From: | Kaz Kylheku <221-501-9011@kylheku.com> |
Newsgroups: | comp.compilers |
Date: | Thu, 8 Sep 2016 22:54:13 +0000 (UTC) |
Organization: | Aioe.org NNTP Server |
References: | 16-09-001 16-09-005 16-09-009 16-09-012 16-09-015 |
Injection-Info: | miucha.iecc.com; posting-host="news.iecc.com:2001:470:1f07:1126:0:676f:7373:6970"; logging-data="43074"; mail-complaints-to="abuse@iecc.com" |
Keywords: | C, optimize |
Posted-Date: | 08 Sep 2016 20:44:29 EDT |
On 2016-09-08, George Neuner <gneuner2@comcast.net> wrote:
> On Tue, 6 Sep 2016 21:35:30 +0100, BartC <bc@freeuk.com> wrote:
>
>>On 06/09/2016 03:15, Kaz Kylheku wrote:
>>
>>> A duplicate condition in an if-else chain is unreachable code, which is
>>> probably a bug.
>>>
>>> if (foo) {
>>> ...
>>> } else if (foo) {
>>> /* unreachable */
>>> } else if (bar) {
>>> ...
>>> }
>>
>>It's not necessarily unreachable. For example:
>>
>> if (foo()) { ...}
>> elsif if (foo()) { ... }
>>
>>foo() could return false the first time and true the second time.
>
> In such cases foo doesn't need to be function - it only needs to be a
> [moral equivalent of a C] volatile to exhibit strange behavior.
Two occurrences of an impure expression aren't the same condition.
If a compiler wants to rearrange the code so that the result of such
an expression is to appear in multiple places (where in the original
source language, the corresponding expression appears just once), it
must introduce a temporary variable to hold the result, and propagate
the variable.
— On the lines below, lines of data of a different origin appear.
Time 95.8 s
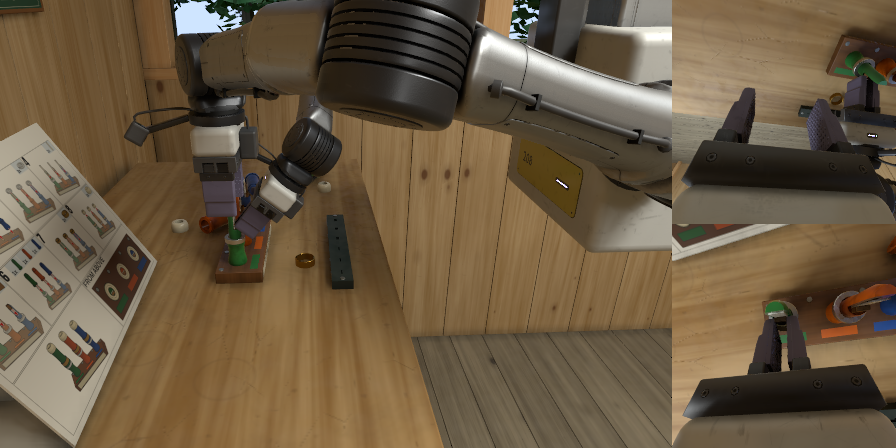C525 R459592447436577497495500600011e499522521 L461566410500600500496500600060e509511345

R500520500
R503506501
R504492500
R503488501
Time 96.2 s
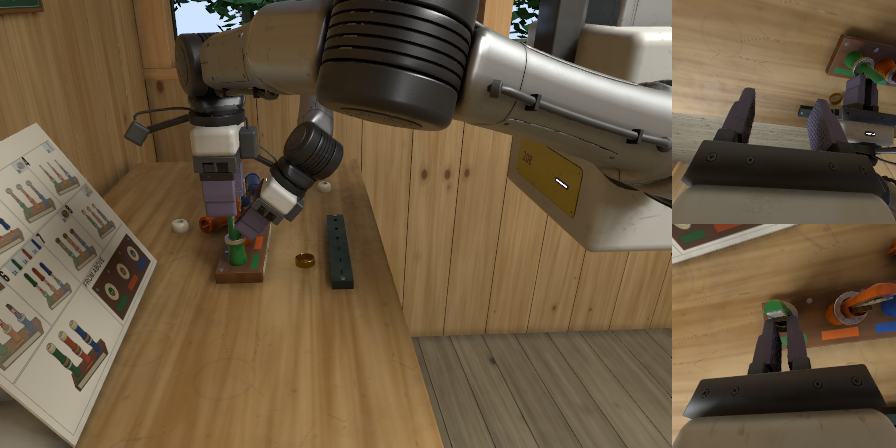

Otherwise the multiple evaluations will lead to
unpleasant surprised.
;; poor: copies of code fragment (foo) literally proliferated
(let ((code-fragment '(foo))
(temp (gensym)))
`(cond (,code-fragment ...)
(,code-fragment ...) ;; not same; potentially reachable!
...)))
;; correct:
(let ((code-fragment '(foo))
(temp (gensym)))
`(let ((,temp ,code-fragment)) ;; eval code fragment to temporary
(cond (,temp ...) ;; proliferate temporary
(,temp ...) ;; unreachable!
...)))
Anyway, this was originally about translating C switch statements, where
the conditions are pure expressions, being integer constants. "else if
(foo()) ..." is an unlikely translation of a standard C switch case.